Here is an example of GPT's output for Python with braces that was generated after just spending 10 seconds for the prompt:
def preprocess_braces(code: str) -> str:
lines = code.split('\n')
processed_lines = []
indent_level = 0
indent_str = ' ' # 4 spaces for indentation
for line in lines:
stripped_line = line.strip()
# Check for opening brace
if stripped_line.endswith('{'):
processed_lines.append(indent_str * indent_level + stripped_line[:-1].strip() + ':')
indent_level += 1
# Check for closing brace
elif stripped_line == '}':
indent_level -= 1
else:
processed_lines.append(indent_str * indent_level + stripped_line)
return '\n'.join(processed_lines)
# Example usage:
code_with_braces = """
def example_function() {
if True {
print("Hello, world!")
}
for i in range(5) {
print(i)
}
}
"""
processed_code = preprocess_braces(code_with_braces)
exec(processed_code) # This will execute the transformed Python code
print("Processed Code:\n", processed_code)
The model doesn't "understand" anything, but if you, the programmer, understands it well enough, that can be enough to direct it to find a solution.

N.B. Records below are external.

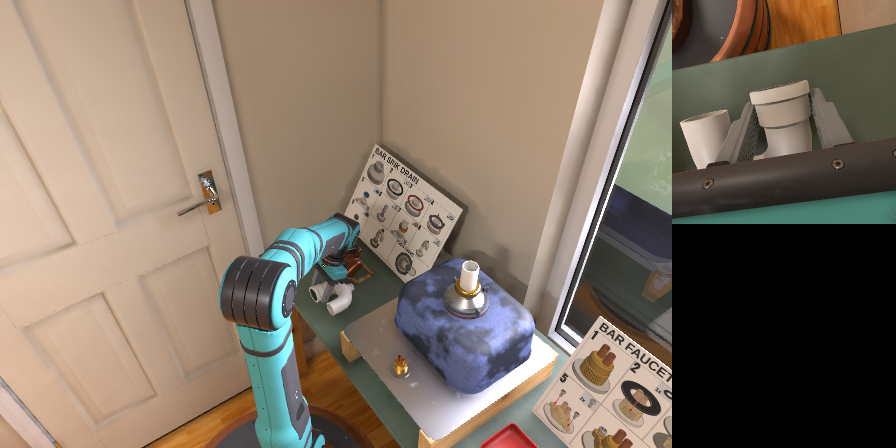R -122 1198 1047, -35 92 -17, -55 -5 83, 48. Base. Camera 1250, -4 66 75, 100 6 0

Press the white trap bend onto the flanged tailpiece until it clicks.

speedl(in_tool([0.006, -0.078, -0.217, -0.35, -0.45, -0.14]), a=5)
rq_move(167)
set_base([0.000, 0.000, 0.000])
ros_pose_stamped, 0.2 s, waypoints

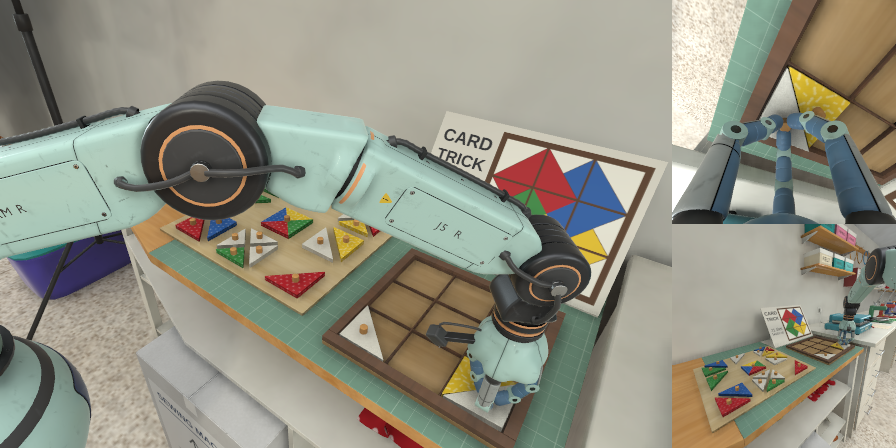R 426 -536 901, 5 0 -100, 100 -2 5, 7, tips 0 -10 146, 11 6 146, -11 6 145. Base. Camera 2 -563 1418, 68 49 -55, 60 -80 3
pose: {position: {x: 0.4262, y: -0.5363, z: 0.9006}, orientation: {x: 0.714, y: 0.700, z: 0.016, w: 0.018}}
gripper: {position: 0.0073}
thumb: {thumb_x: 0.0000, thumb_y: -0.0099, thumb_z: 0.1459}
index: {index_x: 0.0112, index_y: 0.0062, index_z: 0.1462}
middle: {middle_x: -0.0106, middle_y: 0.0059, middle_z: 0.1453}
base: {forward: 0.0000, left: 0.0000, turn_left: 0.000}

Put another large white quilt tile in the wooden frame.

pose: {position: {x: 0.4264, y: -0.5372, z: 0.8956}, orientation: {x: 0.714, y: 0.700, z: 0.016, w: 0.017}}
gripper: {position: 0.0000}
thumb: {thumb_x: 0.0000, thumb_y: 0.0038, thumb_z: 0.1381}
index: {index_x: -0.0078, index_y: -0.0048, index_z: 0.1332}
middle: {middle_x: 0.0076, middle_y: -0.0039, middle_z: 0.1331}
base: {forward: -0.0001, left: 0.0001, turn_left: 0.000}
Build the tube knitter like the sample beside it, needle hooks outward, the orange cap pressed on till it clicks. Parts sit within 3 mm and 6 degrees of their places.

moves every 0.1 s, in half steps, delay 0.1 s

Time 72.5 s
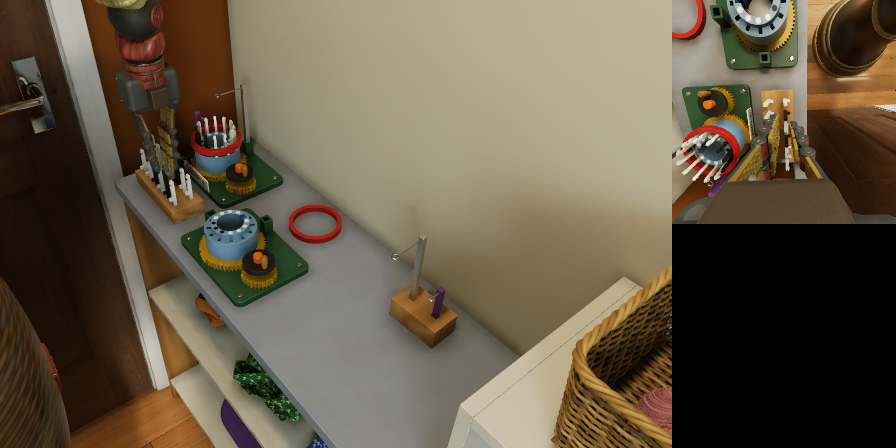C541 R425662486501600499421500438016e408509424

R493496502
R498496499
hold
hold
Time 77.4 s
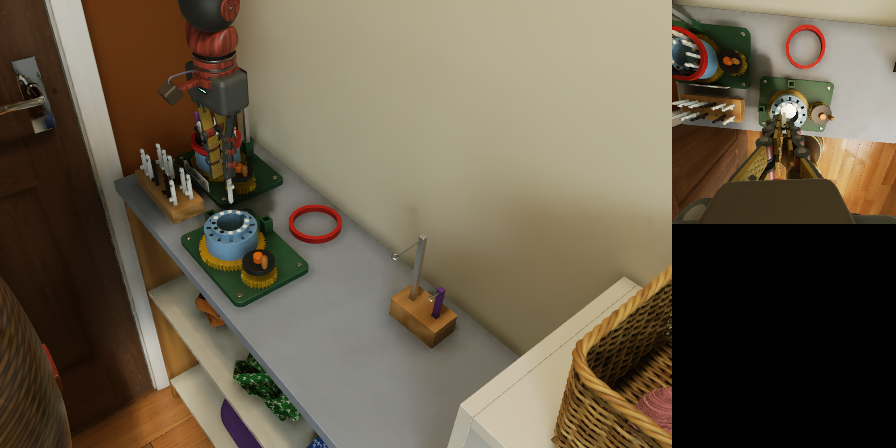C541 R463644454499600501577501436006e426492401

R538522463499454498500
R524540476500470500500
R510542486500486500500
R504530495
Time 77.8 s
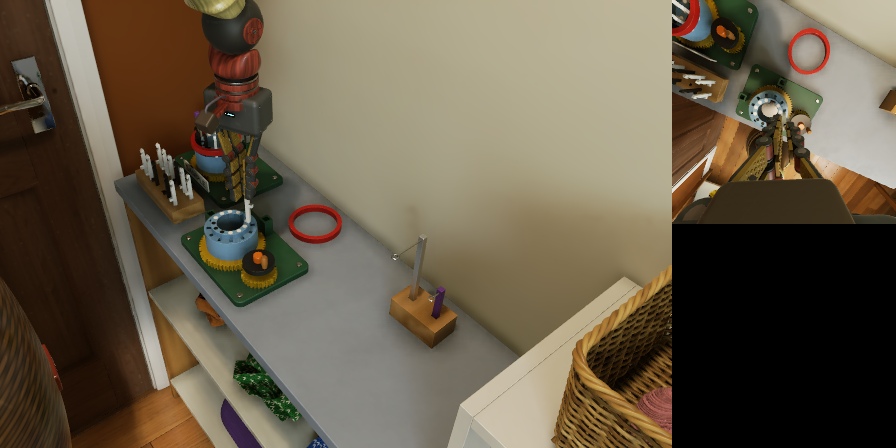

You can do a lot with ChatGPT or Claude if wrong code is easy to spot (which will obviously depend on what you're working on). If you can easily spot mistakes these things can often come up with a fix once you point it out. I've had some real success converting small-scale production C++ code into Python using Claude. Stuff that isn't really deep or complicated, but it's still faster and less annoying using an LLM to assist. I am sure there are large domains where it's crap, but for relatively simple stuff (CRUD logic, simple file parsing) it does remarkably well.
> The model doesn't "understand" anything, but if you, the programmer, understands it well enough, that can be enough to direct it to find a solution.
This is exactly my point.
Whether a programmer uses past experience exclusively to author source code or a statistical code generator (LLM) and then their learned ability is orthogonal to my original premise.
Without understanding, statistical code generation is
little more than a popularity contest.
Code is not short for encoding a solution. Code is any kind of program whether correct or not.
You can have a solution without understanding it. You can for instance know the rough shape a solution should have and try to guess at the details. And get it correct some of the time.
And current models do have some form of understanding, although it is sometimes incomplete. They are clearly able to solve many problems after all.
Just this morning I asked GPT-4o to write some code for me. And the code was correct, except for one stupid mistake GPT-4o made which caused a compilation error. I just fixed that myself, but I think it is likely if I gave GPT-4o the error message it could have fixed it too. And I was thinking if I set up a chain-of-thought agent with function-calling, GPT-4o probably could have discovered and fixed the compilation error itself without my involvement. Provide it with unit tests it may even get the code to pass the tests (even if it takes a few iterations)-which could address issues like the braces in strings and comments issue you mention, assuming the unit tests cover them. And if they don’t-if you notice an issue via code inspection or exploratory testing, GPT-4o (in my experience) often does a decent job of “here is the code and here is a description of the bug, modify the code to fix it”. Of course, sometimes chain-of-thought agents get stuck and fail to progress, but something that quickly gives you the right answer 80% of the time can be a big productivity boost.
In my case earlier today, it helped that it was a relatively simple function and I gave it a rather detailed natural language spec of what I wanted it to do. I totally could have written it all myself, but writing a natural language spec and getting GPT-4o to translate it to code is (depending on my mood) less mental effort than just writing the code directly.